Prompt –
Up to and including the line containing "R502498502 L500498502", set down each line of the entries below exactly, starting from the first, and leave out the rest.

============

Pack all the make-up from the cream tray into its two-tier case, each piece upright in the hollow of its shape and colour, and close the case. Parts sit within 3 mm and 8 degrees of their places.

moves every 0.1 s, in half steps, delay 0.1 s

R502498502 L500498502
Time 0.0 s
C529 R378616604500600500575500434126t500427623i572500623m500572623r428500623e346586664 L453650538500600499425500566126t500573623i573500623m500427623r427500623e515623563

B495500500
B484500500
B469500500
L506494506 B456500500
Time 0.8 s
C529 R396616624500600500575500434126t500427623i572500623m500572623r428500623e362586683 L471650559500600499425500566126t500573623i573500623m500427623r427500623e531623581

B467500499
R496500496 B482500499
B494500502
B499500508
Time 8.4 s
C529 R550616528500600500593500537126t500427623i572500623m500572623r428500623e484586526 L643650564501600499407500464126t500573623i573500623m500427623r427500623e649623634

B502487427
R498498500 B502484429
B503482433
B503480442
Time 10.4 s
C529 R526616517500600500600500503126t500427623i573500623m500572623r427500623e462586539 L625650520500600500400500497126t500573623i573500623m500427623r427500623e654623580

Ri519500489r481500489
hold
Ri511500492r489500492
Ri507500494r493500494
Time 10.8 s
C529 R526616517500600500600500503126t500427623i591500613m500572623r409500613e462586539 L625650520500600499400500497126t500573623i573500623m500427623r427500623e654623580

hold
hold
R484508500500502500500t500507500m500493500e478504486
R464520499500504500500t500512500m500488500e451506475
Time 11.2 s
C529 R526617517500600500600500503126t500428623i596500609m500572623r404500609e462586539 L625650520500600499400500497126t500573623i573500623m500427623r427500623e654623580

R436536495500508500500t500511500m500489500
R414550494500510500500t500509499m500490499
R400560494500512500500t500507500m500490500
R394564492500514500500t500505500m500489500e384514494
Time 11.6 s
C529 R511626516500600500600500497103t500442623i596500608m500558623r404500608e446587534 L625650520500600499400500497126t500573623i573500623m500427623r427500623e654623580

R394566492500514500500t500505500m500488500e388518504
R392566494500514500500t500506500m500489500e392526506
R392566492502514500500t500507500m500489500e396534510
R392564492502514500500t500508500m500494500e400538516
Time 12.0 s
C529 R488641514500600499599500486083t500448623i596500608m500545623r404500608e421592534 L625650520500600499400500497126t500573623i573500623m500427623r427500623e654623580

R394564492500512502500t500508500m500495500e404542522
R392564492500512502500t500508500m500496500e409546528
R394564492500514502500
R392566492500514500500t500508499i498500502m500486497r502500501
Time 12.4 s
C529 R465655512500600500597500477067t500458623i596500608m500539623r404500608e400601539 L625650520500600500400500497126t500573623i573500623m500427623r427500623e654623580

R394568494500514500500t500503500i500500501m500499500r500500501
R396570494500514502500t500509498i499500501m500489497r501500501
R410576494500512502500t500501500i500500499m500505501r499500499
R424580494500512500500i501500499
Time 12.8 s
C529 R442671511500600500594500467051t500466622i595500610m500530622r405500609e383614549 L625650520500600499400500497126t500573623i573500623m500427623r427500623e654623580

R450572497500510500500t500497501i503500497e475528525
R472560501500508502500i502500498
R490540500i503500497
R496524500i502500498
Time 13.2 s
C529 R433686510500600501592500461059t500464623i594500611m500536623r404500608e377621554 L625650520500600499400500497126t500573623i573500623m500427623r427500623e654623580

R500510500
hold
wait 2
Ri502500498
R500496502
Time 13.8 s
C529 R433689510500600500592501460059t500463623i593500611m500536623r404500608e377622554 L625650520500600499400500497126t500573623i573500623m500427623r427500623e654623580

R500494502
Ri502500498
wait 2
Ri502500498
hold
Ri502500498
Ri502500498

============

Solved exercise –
Pack all the make-up from the cream tray into its two-tier case, each piece upright in the hollow of its shape and colour, and close the case. Parts sit within 3 mm and 8 degrees of their places.

moves every 0.1 s, in half steps, delay 0.1 s

R502498502 L500498502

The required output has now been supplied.